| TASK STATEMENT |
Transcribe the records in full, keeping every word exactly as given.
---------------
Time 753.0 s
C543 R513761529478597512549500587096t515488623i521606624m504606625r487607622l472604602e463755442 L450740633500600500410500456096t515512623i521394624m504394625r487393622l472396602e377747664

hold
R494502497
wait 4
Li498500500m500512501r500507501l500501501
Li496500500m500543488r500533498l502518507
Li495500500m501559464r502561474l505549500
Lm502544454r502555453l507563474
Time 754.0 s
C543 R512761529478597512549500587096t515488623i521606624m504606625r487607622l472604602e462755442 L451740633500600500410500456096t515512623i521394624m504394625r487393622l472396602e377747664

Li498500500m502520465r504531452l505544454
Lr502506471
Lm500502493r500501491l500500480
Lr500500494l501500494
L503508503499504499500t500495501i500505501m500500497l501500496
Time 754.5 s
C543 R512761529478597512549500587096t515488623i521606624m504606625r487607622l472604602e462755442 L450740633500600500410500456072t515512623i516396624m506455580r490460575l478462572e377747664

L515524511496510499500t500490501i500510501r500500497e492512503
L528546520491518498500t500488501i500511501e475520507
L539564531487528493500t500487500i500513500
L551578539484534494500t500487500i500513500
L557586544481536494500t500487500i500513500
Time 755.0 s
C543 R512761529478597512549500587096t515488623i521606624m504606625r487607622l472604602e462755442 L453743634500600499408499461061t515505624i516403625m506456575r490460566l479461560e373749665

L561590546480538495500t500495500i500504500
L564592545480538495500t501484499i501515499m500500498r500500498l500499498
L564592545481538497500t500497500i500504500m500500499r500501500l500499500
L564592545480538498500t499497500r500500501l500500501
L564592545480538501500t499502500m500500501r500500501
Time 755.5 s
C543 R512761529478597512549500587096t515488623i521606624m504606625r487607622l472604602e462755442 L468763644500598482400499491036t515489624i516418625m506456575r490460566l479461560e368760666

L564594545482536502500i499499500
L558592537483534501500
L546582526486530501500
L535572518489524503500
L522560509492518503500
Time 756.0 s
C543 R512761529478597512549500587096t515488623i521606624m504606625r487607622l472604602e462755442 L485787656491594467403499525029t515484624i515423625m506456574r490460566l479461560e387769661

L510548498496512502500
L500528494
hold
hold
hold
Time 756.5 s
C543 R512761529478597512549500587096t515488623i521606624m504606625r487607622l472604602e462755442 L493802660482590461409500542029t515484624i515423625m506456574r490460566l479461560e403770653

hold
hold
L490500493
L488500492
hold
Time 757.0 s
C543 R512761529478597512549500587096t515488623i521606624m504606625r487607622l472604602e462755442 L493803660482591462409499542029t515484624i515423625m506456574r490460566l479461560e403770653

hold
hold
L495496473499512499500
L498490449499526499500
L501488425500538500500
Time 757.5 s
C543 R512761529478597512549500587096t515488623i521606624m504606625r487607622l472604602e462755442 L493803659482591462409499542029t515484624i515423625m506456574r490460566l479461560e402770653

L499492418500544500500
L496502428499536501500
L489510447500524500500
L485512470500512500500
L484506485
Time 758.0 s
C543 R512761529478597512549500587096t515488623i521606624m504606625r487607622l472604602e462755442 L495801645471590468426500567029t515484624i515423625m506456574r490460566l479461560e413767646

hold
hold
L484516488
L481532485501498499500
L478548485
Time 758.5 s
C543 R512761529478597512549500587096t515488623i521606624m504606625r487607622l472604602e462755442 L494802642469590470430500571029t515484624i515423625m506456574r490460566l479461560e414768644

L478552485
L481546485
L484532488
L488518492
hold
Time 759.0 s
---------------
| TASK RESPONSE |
Time 753.0 s
C543 R513761529478597512549500587096t515488623i521606624m504606625r487607622l472604602e463755442 L450740633500600500410500456096t515512623i521394624m504394625r487393622l472396602e377747664

hold
R494502497
wait 4
Li498500500m500512501r500507501l500501501
Li496500500m500543488r500533498l502518507
Li495500500m501559464r502561474l505549500
Lm502544454r502555453l507563474
Time 754.0 s
C543 R512761529478597512549500587096t515488623i521606624m504606625r487607622l472604602e462755442 L451740633500600500410500456096t515512623i521394624m504394625r487393622l472396602e377747664

Li498500500m502520465r504531452l505544454
Lr502506471
Lm500502493r500501491l500500480
Lr500500494l501500494
L503508503499504499500t500495501i500505501m500500497l501500496
Time 754.5 s
C543 R512761529478597512549500587096t515488623i521606624m504606625r487607622l472604602e462755442 L450740633500600500410500456072t515512623i516396624m506455580r490460575l478462572e377747664

L515524511496510499500t500490501i500510501r500500497e492512503
L528546520491518498500t500488501i500511501e475520507
L539564531487528493500t500487500i500513500
L551578539484534494500t500487500i500513500
L557586544481536494500t500487500i500513500
Time 755.0 s
C543 R512761529478597512549500587096t515488623i521606624m504606625r487607622l472604602e462755442 L453743634500600499408499461061t515505624i516403625m506456575r490460566l479461560e373749665

L561590546480538495500t500495500i500504500
L564592545480538495500t501484499i501515499m500500498r500500498l500499498
L564592545481538497500t500497500i500504500m500500499r500501500l500499500
L564592545480538498500t499497500r500500501l500500501
L564592545480538501500t499502500m500500501r500500501
Time 755.5 s
C543 R512761529478597512549500587096t515488623i521606624m504606625r487607622l472604602e462755442 L468763644500598482400499491036t515489624i516418625m506456575r490460566l479461560e368760666

L564594545482536502500i499499500
L558592537483534501500
L546582526486530501500
L535572518489524503500
L522560509492518503500
Time 756.0 s
C543 R512761529478597512549500587096t515488623i521606624m504606625r487607622l472604602e462755442 L485787656491594467403499525029t515484624i515423625m506456574r490460566l479461560e387769661

L510548498496512502500
L500528494
hold
hold
hold
Time 756.5 s
C543 R512761529478597512549500587096t515488623i521606624m504606625r487607622l472604602e462755442 L493802660482590461409500542029t515484624i515423625m506456574r490460566l479461560e403770653

hold
hold
L490500493
L488500492
hold
Time 757.0 s
C543 R512761529478597512549500587096t515488623i521606624m504606625r487607622l472604602e462755442 L493803660482591462409499542029t515484624i515423625m506456574r490460566l479461560e403770653

hold
hold
L495496473499512499500
L498490449499526499500
L501488425500538500500
Time 757.5 s
C543 R512761529478597512549500587096t515488623i521606624m504606625r487607622l472604602e462755442 L493803659482591462409499542029t515484624i515423625m506456574r490460566l479461560e402770653

L499492418500544500500
L496502428499536501500
L489510447500524500500
L485512470500512500500
L484506485
Time 758.0 s
C543 R512761529478597512549500587096t515488623i521606624m504606625r487607622l472604602e462755442 L495801645471590468426500567029t515484624i515423625m506456574r490460566l479461560e413767646

hold
hold
L484516488
L481532485501498499500
L478548485
Time 758.5 s
C543 R512761529478597512549500587096t515488623i521606624m504606625r487607622l472604602e462755442 L494802642469590470430500571029t515484624i515423625m506456574r490460566l479461560e414768644

L478552485
L481546485
L484532488
L488518492
hold
Time 759.0 s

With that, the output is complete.